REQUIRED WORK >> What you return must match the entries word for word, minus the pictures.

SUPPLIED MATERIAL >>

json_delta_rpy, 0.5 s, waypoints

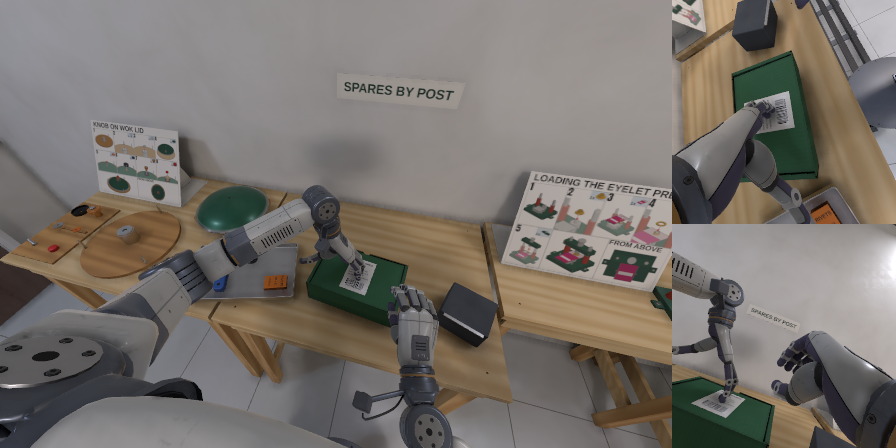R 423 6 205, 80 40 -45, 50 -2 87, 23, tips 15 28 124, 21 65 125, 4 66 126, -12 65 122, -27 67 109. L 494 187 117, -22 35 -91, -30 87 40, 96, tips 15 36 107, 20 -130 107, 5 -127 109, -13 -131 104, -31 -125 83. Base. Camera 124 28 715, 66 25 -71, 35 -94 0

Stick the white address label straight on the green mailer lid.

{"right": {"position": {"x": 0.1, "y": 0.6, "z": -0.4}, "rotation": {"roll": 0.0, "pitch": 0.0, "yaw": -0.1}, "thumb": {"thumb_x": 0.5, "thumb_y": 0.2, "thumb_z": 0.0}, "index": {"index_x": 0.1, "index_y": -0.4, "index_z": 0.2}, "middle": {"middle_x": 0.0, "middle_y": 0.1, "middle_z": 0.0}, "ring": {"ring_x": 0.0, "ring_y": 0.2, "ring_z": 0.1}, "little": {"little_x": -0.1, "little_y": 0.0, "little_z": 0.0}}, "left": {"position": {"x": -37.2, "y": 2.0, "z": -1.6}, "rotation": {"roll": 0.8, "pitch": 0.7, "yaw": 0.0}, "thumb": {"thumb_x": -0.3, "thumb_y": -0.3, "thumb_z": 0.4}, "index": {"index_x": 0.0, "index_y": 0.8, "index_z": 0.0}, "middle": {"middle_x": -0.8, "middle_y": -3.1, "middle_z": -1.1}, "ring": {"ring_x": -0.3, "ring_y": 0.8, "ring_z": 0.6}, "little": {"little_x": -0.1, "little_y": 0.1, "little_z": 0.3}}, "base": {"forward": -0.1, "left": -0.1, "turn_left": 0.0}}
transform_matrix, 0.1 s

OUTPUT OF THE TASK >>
json_delta_rpy, 0.5 s, waypoints

R 423 6 205, 80 40 -45, 50 -2 87, 23, tips 15 28 124, 21 65 125, 4 66 126, -12 65 122, -27 67 109. L 494 187 117, -22 35 -91, -30 87 40, 96, tips 15 36 107, 20 -130 107, 5 -127 109, -13 -131 104, -31 -125 83. Base. Camera 124 28 715, 66 25 -71, 35 -94 0

Stick the white address label straight on the green mailer lid.

{"right": {"position": {"x": 0.1, "y": 0.6, "z": -0.4}, "rotation": {"roll": 0.0, "pitch": 0.0, "yaw": -0.1}, "thumb": {"thumb_x": 0.5, "thumb_y": 0.2, "thumb_z": 0.0}, "index": {"index_x": 0.1, "index_y": -0.4, "index_z": 0.2}, "middle": {"middle_x": 0.0, "middle_y": 0.1, "middle_z": 0.0}, "ring": {"ring_x": 0.0, "ring_y": 0.2, "ring_z": 0.1}, "little": {"little_x": -0.1, "little_y": 0.0, "little_z": 0.0}}, "left": {"position": {"x": -37.2, "y": 2.0, "z": -1.6}, "rotation": {"roll": 0.8, "pitch": 0.7, "yaw": 0.0}, "thumb": {"thumb_x": -0.3, "thumb_y": -0.3, "thumb_z": 0.4}, "index": {"index_x": 0.0, "index_y": 0.8, "index_z": 0.0}, "middle": {"middle_x": -0.8, "middle_y": -3.1, "middle_z": -1.1}, "ring": {"ring_x": -0.3, "ring_y": 0.8, "ring_z": 0.6}, "little": {"little_x": -0.1, "little_y": 0.1, "little_z": 0.3}}, "base": {"forward": -0.1, "left": -0.1, "turn_left": 0.0}}
transform_matrix, 0.1 s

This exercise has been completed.